Protein-coding gene in the species Homo sapiens

Methyl-CpG-binding domain protein 4 is a protein that in humans is encoded by the MBD4 gene.

== Structure ==

Human MBD4 protein has 580 amino acids with a methyl-CpG-binding domain at amino acids 82–147 and a C-terminal DNA glycosylase domain at amino acids 426–580. These domains are separated by an intervening region that interacts with UHRF1, an E3 ubiquitin ligase, and USP7, a de-ubiquinating enzyme.

== Function ==

DNA methylation is the major modification of eukaryotic genomes and plays an essential role in mammalian development. Human proteins MECP2, MBD1, MBD2, MBD3, and MBD4 (this gene) comprise a family of nuclear proteins related by the presence in each of a methyl-CpG-binding domain (MBD).

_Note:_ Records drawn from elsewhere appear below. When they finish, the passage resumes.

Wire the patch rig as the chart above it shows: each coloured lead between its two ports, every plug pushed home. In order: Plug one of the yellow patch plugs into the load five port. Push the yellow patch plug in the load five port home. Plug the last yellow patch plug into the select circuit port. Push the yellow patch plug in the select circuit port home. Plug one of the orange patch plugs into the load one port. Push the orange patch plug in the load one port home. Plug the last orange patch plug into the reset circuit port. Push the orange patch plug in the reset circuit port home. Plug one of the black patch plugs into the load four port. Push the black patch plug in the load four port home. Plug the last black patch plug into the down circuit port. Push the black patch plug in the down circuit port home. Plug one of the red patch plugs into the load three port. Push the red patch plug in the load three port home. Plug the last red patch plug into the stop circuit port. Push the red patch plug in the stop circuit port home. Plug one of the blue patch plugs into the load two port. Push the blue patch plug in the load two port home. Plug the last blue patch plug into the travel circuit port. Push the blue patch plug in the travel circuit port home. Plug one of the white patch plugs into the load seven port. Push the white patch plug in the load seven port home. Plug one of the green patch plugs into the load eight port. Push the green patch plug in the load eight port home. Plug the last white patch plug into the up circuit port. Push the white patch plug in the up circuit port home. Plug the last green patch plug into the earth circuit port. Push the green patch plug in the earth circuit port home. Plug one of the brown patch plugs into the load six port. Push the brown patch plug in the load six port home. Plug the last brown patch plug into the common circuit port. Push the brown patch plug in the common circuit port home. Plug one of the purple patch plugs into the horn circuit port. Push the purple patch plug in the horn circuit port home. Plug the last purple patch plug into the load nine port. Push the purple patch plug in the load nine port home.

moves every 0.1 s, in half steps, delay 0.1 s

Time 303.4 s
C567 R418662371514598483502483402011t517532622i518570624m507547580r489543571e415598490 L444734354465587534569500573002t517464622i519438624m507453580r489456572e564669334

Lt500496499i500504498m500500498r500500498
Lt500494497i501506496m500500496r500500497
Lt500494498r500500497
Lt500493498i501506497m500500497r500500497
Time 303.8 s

Each of these proteins, with the exception of MBD3, is capable of binding specifically to methylated DNA. MBD4 may function to mediate the biological consequences of the methylation signal. In addition, MBD4 has protein sequence similarity to bacterial DNA repair enzymes and thus may have some function in DNA repair. Further, MBD4 gene mutations are detected in tumors with primary microsatellite instability (MSI), a form of genomic instability associated with defective DNA mismatch repair, and MBD4 gene meets 4 of 5 criteria of a bona fide MIS target gene.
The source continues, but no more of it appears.